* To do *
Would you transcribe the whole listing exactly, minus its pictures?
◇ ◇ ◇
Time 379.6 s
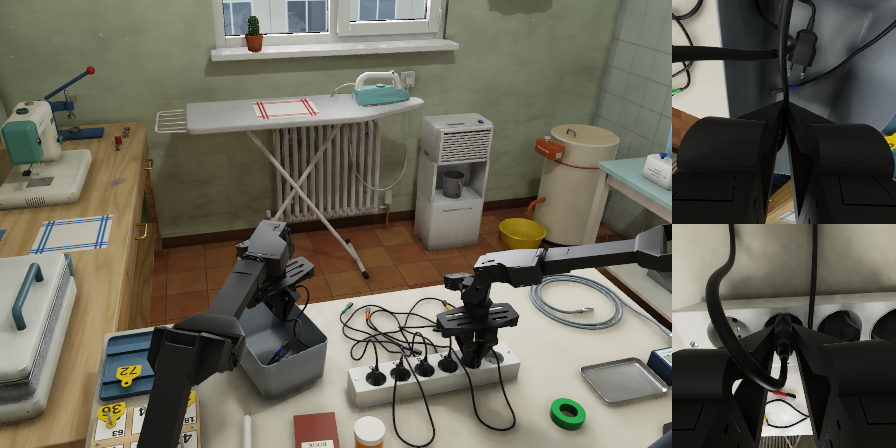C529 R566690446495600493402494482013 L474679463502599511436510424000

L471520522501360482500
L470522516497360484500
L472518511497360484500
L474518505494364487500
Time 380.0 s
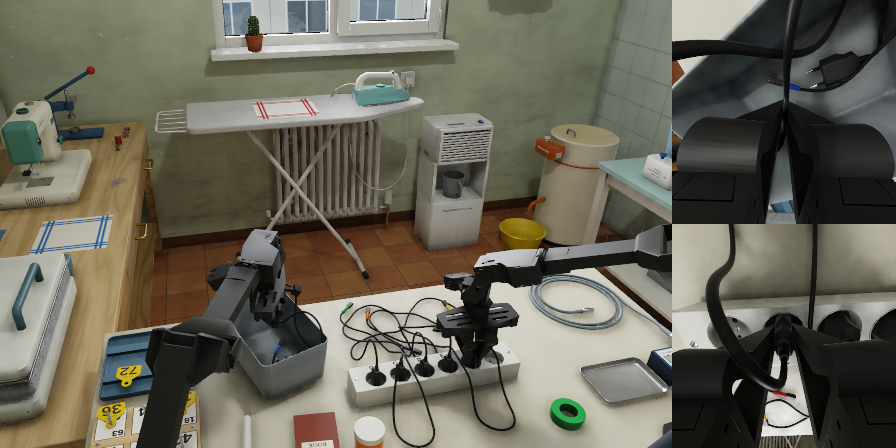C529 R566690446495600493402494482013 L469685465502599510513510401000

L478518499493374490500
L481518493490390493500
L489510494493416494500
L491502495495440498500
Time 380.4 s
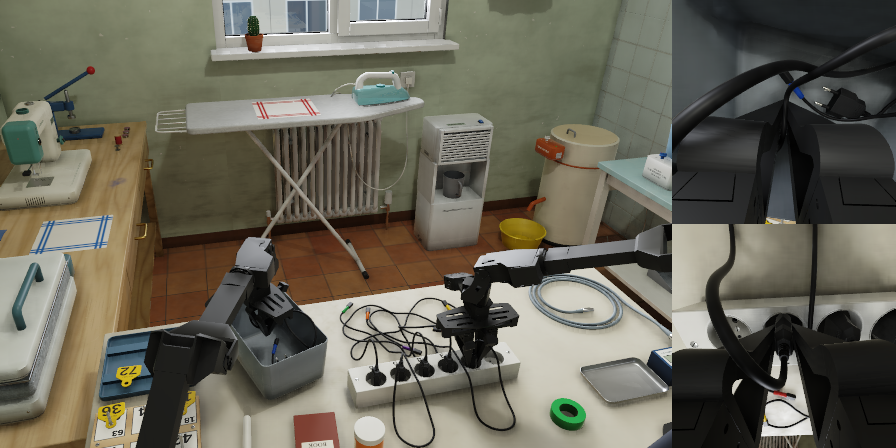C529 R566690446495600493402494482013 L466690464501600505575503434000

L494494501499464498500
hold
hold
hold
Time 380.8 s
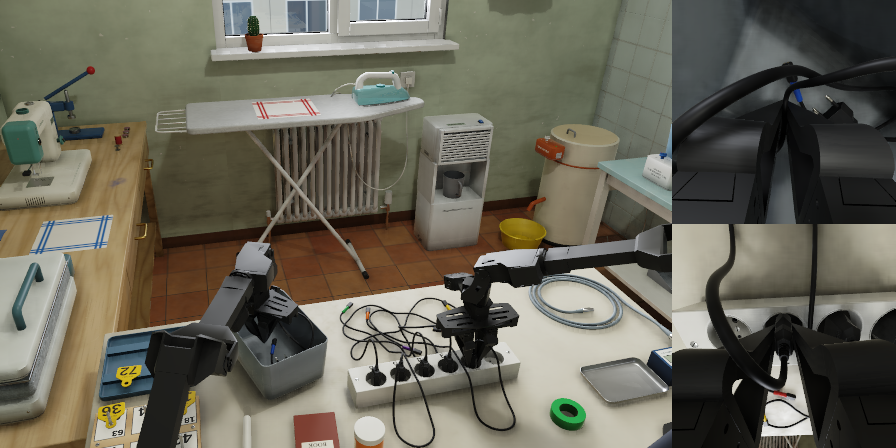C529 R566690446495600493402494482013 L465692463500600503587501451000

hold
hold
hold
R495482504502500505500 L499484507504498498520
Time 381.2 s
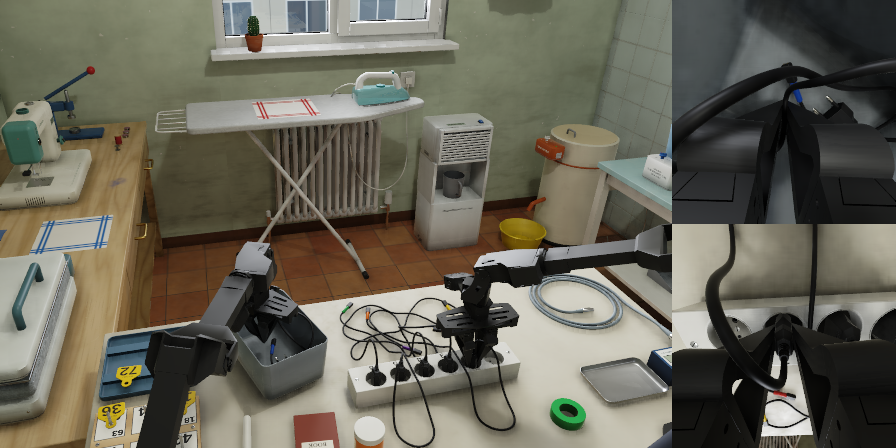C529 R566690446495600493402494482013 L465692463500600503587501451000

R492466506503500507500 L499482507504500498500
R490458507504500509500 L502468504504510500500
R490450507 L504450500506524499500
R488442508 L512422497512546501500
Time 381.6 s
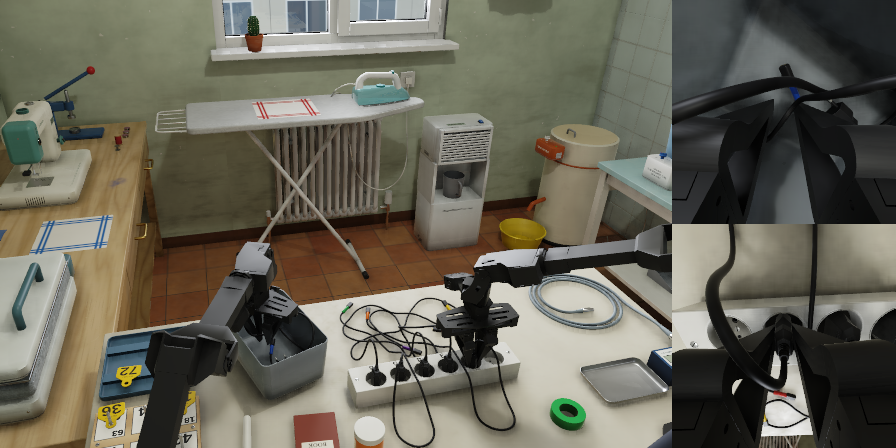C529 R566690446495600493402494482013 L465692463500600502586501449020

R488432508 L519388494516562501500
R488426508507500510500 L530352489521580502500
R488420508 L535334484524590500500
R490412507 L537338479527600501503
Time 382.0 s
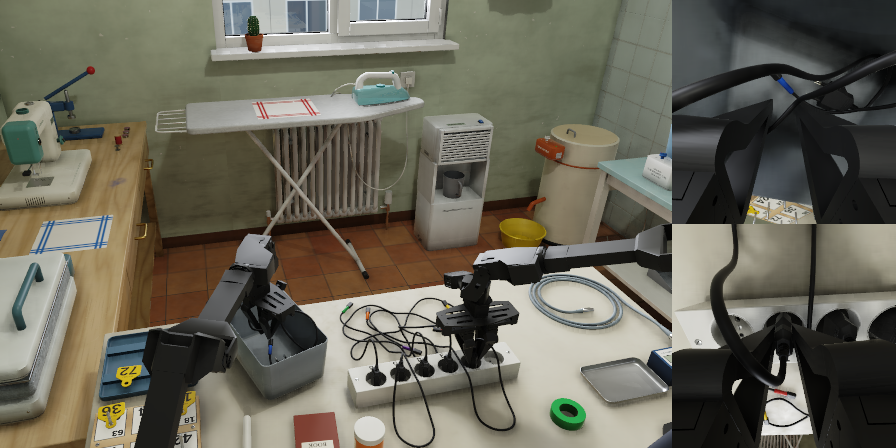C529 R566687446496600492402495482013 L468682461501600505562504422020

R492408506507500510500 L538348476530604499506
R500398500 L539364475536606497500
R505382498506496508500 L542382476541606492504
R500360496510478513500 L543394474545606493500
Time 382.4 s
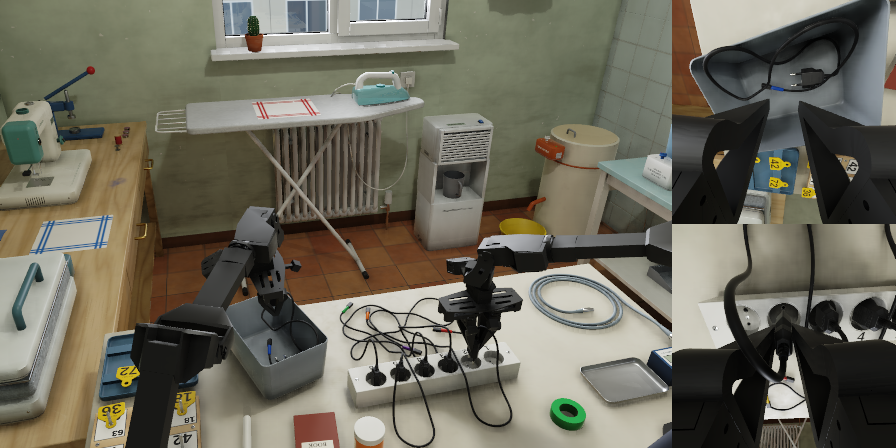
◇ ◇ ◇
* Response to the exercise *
Time 379.6 s
C529 R566690446495600493402494482013 L474679463502599511436510424000

L471520522501360482500
L470522516497360484500
L472518511497360484500
L474518505494364487500
Time 380.0 s
C529 R566690446495600493402494482013 L469685465502599510513510401000

L478518499493374490500
L481518493490390493500
L489510494493416494500
L491502495495440498500
Time 380.4 s
C529 R566690446495600493402494482013 L466690464501600505575503434000

L494494501499464498500
hold
hold
hold
Time 380.8 s
C529 R566690446495600493402494482013 L465692463500600503587501451000

hold
hold
hold
R495482504502500505500 L499484507504498498520
Time 381.2 s
C529 R566690446495600493402494482013 L465692463500600503587501451000

R492466506503500507500 L499482507504500498500
R490458507504500509500 L502468504504510500500
R490450507 L504450500506524499500
R488442508 L512422497512546501500
Time 381.6 s
C529 R566690446495600493402494482013 L465692463500600502586501449020

R488432508 L519388494516562501500
R488426508507500510500 L530352489521580502500
R488420508 L535334484524590500500
R490412507 L537338479527600501503
Time 382.0 s
C529 R566687446496600492402495482013 L468682461501600505562504422020

R492408506507500510500 L538348476530604499506
R500398500 L539364475536606497500
R505382498506496508500 L542382476541606492504
R500360496510478513500 L543394474545606493500
Time 382.4 s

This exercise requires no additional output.